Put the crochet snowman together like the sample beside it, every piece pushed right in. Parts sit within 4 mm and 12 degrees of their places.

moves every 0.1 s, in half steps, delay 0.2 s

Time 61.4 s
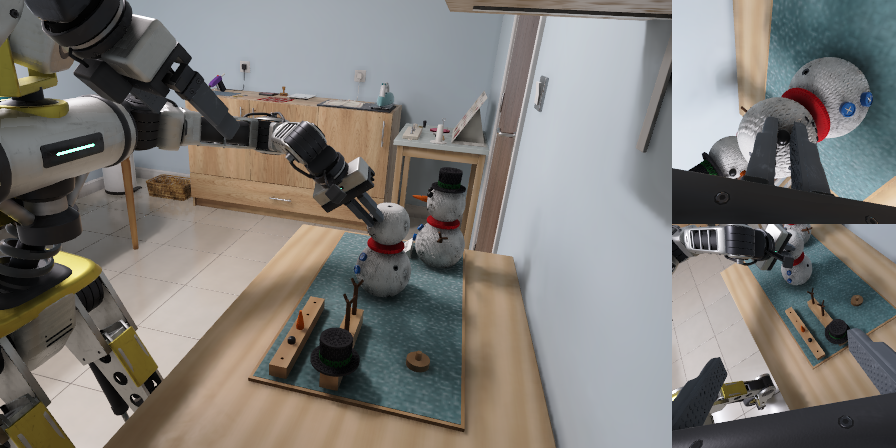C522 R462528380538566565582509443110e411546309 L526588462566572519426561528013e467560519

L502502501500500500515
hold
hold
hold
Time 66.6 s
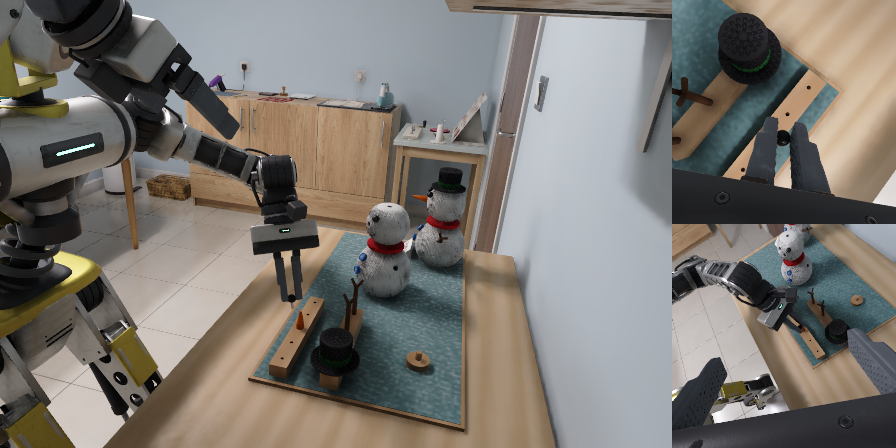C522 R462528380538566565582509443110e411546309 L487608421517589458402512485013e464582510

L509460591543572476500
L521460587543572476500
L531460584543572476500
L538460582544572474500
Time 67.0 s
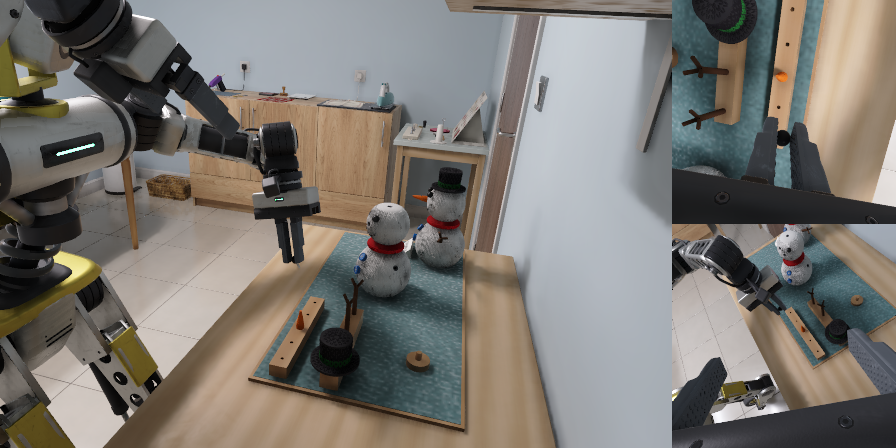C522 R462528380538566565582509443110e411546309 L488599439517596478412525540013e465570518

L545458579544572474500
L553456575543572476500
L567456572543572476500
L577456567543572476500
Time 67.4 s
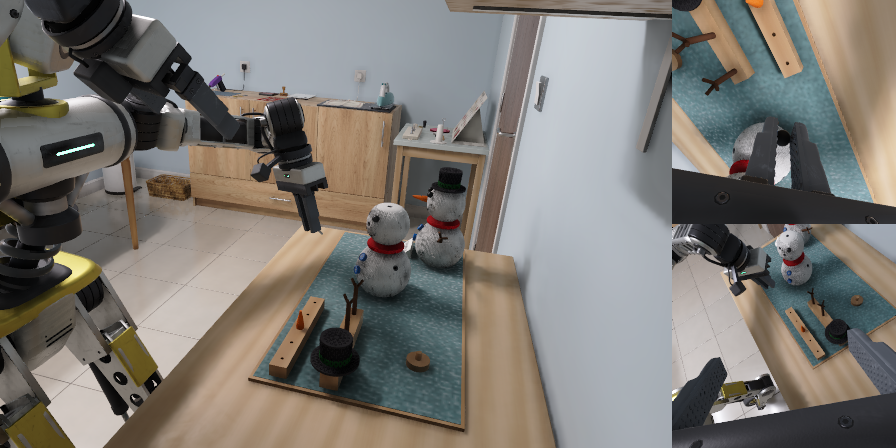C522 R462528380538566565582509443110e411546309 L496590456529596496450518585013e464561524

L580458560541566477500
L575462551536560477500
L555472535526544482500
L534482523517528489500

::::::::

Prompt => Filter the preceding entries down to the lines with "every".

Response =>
Put the crochet snowman together like the sample beside it, every piece pushed right in. Parts sit within 4 mm and 12 degrees of their places.
moves every 0.1 s, in half steps, delay 0.2 s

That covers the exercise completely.